Три заповеди Люцифера - стр. 47
– Тогда тебя сожрут первой! – услужливо подсказал внутренний голос. – Жизнь преподала тебе жестокий урок – тебя уволили, а ты что-то лепечешь о цивилизованности общества. Тебе вцепились в глотку на виду у всего коллектива, и никто из вашей журналисткой братии не встал на твою защиту. Такова жизнь! Таковы законы стаи!
– Это не жизнь, это подлость!
– Можешь поставить между этими понятиями знак равенства.
– Неправда!
– Правда!
В этот момент голосом Кристины Агилеры дал о себе знать сотовый телефон. Василиса шмыгнула носом и взглянула на дисплей: номер вызывавшего абонента был ей незнаком. – А-а, всё равно хуже не будет! – решила девушка и решительно поднесла телефон к розовому ушку.

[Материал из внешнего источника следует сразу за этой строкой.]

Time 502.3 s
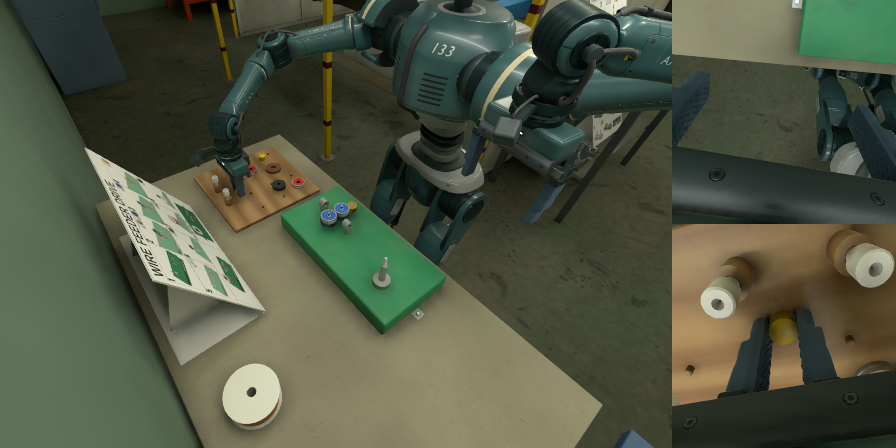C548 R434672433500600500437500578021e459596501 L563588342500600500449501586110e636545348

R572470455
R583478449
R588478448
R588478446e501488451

– Алё! Я Вас внимательно слушаю.
– Добрый день. – уверенно произнёс телефон хорошо поставленным мужским голосом. – Могу я поговорить с госпожой Дорошенко?
– Если Вам нужна Василиса Дорошенко, то я Вас слушаю.

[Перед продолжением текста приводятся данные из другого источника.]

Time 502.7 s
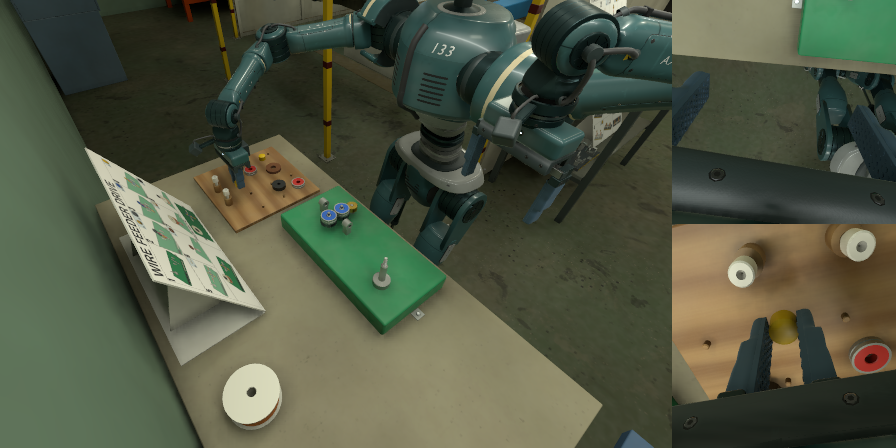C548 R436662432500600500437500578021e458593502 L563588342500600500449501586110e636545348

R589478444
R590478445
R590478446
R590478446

– Василиса Григорьевна? – обрадовался невидимый собеседник. – Вас беспокоят из Аппарата…
– Какого ещё Аппарата? – недовольным тоном перебила Василиса собеседника.
– Из Администрации Правительства Российской Федерации, – терпеливо пояснил мужской голос. – Мы хотели бы с Вами встретиться.

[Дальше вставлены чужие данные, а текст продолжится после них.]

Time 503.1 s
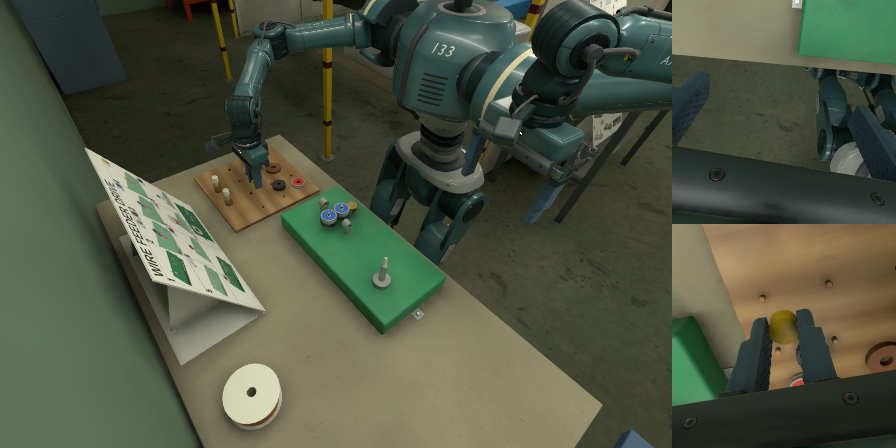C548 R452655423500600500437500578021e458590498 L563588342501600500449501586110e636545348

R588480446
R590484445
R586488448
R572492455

– Когда? – от неожиданности сиплым голосом уточнила Василиса и сглотнула некстати появившийся в горле ком.
– Если Вы не возражаете, то прямо сейчас.
– Не возражаю, – пролепетала девушка и тихонько ущипнула себя за бедро.
– И не забудьте паспорт, – напомнил незнакомец. – На ваше имя будет заказан пропуск. Вы знаете, куда подъехать?
– Знаю, – уже уверенней ответила Василиса, потирая ладошкой бедро.
– Тогда до встречи! – произнёс мужской голос и телефон замолчал.
– Кто звонил? – приоткрыв дверь в комнату, поинтересовалась мать, которая по привычке пыталась контролировать личную жизнь взрослой дочери.
– Помощник премьер-министра! – с вызовом произнесла дочь и вновь шмыгнула носом.
– И що ему треба?[15] – с подозрением в голосе поинтересовалась Янина, по своей необразованности не оценив важность исторического момента.
– Замуж зовут! – съязвила Василиса. – Как думаешь, соглашаться, аль нет?
Нет, ген стервозности в женской натуре неистребим!
г. Санкт-Петербург. Лето 18** года.
Из дневниковых записей г-на Саратозина
После моей глупейшей выходки с самоповешеньем все ко мне в имении, включая батюшку, относились как к больному: осторожно и с повышенным вниманием. Мне всё было дозволено, меня никто и в чём не ограничивал, и даже батюшка по настоянию доктора не стал проводить со мной воспитательные беседы. Все делали вид, что ничего не произошло, но при этом усиленно за мной шпионили. Видимо, мой родитель, опасаясь, что я попытаюсь снова наложить на себя руки, приказал дворне следить за каждым моим шагом. Эта игра в «кошки-мышки» вызывала у меня лишь горькую усмешку. Я больше не собирался лишать себя жизни, я собирался жить! Как жить и что мне предстоит делать дальше, я не знал. Одно я знал точно: жить, как живёт мой батюшка, я не намерен.